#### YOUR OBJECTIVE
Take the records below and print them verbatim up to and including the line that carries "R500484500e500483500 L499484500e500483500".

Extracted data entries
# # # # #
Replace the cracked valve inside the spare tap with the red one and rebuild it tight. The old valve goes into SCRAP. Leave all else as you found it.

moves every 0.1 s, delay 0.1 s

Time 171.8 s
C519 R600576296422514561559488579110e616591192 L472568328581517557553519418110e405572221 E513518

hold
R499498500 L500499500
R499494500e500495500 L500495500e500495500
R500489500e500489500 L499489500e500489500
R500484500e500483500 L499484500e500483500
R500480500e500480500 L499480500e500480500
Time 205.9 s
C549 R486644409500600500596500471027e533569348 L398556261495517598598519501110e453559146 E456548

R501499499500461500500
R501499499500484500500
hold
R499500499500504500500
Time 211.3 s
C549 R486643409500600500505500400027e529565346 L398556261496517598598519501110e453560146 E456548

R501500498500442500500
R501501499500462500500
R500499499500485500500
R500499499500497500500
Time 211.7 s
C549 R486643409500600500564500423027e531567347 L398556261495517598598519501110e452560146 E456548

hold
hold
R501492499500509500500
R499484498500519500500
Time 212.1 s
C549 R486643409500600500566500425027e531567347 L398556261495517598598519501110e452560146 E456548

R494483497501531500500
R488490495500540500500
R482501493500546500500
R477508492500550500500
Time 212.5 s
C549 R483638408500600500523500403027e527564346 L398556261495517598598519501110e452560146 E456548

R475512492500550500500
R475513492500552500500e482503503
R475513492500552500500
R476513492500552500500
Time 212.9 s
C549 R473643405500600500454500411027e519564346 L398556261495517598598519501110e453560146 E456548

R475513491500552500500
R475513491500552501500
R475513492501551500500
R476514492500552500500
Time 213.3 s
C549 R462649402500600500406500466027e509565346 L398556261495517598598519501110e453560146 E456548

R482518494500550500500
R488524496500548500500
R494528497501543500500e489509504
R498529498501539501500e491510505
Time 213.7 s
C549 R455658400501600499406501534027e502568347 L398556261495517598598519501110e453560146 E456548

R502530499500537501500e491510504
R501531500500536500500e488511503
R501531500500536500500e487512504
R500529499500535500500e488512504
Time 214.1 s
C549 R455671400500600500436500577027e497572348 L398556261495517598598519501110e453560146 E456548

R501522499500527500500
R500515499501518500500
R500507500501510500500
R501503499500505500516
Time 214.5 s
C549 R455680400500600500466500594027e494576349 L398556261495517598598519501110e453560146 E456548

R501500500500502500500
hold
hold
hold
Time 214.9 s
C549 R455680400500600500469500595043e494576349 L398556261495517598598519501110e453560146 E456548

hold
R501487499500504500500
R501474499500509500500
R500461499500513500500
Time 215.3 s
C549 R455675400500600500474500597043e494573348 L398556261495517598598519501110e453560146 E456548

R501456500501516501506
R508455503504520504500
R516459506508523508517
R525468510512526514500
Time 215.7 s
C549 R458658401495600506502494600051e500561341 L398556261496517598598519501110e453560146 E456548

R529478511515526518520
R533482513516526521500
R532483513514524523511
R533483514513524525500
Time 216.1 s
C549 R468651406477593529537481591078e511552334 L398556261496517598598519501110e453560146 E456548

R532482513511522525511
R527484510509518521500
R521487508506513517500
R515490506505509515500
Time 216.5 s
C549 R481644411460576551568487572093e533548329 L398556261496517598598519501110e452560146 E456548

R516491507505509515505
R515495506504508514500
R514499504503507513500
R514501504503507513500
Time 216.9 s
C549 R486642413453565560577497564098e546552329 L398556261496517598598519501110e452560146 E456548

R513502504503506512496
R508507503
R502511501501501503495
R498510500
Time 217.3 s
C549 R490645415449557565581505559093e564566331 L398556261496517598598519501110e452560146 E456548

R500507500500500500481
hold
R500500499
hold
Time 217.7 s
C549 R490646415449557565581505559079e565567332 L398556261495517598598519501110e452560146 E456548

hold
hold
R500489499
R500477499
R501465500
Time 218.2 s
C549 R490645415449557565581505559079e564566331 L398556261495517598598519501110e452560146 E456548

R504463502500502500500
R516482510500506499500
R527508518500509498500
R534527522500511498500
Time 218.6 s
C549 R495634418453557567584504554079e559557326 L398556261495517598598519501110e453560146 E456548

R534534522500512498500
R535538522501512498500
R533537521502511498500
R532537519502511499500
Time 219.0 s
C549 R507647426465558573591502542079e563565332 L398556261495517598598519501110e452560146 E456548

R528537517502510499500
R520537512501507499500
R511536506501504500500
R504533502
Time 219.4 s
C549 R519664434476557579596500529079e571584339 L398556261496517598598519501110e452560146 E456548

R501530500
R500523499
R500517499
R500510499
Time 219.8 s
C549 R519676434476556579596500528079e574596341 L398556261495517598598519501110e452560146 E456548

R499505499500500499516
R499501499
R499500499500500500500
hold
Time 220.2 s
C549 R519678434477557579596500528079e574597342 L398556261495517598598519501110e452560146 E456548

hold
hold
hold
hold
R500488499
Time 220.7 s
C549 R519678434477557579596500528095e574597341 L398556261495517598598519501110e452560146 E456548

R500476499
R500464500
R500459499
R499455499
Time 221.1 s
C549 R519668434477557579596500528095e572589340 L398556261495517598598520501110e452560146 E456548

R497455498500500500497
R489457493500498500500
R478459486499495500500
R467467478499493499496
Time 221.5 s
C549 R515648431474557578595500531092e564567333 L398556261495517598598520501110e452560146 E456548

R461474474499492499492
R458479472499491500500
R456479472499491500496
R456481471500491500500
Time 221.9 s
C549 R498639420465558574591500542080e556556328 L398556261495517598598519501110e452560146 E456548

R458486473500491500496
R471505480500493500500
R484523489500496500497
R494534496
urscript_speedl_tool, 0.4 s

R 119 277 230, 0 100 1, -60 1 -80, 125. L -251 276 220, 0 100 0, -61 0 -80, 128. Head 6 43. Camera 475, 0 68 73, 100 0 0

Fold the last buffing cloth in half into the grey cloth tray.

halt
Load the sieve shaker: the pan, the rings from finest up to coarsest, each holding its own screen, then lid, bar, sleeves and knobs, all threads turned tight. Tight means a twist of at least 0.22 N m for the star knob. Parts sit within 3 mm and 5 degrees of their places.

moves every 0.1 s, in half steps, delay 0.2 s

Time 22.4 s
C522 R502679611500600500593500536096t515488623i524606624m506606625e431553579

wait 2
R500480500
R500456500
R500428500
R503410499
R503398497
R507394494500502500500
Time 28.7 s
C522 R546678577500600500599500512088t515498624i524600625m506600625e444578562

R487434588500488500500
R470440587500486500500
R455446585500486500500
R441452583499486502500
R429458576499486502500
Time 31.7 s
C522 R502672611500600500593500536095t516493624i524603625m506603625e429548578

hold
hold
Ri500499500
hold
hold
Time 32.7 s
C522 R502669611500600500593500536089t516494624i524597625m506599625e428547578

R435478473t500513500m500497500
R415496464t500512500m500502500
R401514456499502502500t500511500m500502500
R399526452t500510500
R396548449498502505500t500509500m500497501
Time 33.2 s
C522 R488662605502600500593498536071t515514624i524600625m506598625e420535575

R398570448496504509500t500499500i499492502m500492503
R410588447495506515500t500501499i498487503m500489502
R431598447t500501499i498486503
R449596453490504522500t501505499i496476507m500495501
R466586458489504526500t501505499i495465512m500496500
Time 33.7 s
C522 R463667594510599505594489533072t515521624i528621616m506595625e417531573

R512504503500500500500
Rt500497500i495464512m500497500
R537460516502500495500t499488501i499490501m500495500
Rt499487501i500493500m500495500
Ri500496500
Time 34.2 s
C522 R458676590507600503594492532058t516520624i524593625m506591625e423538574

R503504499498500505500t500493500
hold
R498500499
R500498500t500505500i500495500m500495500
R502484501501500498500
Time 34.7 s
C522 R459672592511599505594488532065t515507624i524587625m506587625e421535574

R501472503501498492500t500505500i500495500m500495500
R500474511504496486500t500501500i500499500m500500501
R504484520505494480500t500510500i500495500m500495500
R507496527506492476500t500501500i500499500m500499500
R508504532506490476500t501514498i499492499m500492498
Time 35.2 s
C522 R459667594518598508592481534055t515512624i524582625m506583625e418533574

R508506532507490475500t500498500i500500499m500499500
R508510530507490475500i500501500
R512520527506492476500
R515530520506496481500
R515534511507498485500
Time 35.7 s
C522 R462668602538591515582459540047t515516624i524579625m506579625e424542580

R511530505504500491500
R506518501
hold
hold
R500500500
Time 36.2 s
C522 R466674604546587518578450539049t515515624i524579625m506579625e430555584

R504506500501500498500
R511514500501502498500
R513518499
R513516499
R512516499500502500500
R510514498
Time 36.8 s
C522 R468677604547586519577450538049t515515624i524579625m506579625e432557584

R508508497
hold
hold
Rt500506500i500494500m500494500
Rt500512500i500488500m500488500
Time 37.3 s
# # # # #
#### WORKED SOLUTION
Replace the cracked valve inside the spare tap with the red one and rebuild it tight. The old valve goes into SCRAP. Leave all else as you found it.

moves every 0.1 s, delay 0.1 s

Time 171.8 s
C519 R600576296422514561559488579110e616591192 L472568328581517557553519418110e405572221 E513518

hold
R499498500 L500499500
R499494500e500495500 L500495500e500495500
R500489500e500489500 L499489500e500489500
R500484500e500483500 L499484500e500483500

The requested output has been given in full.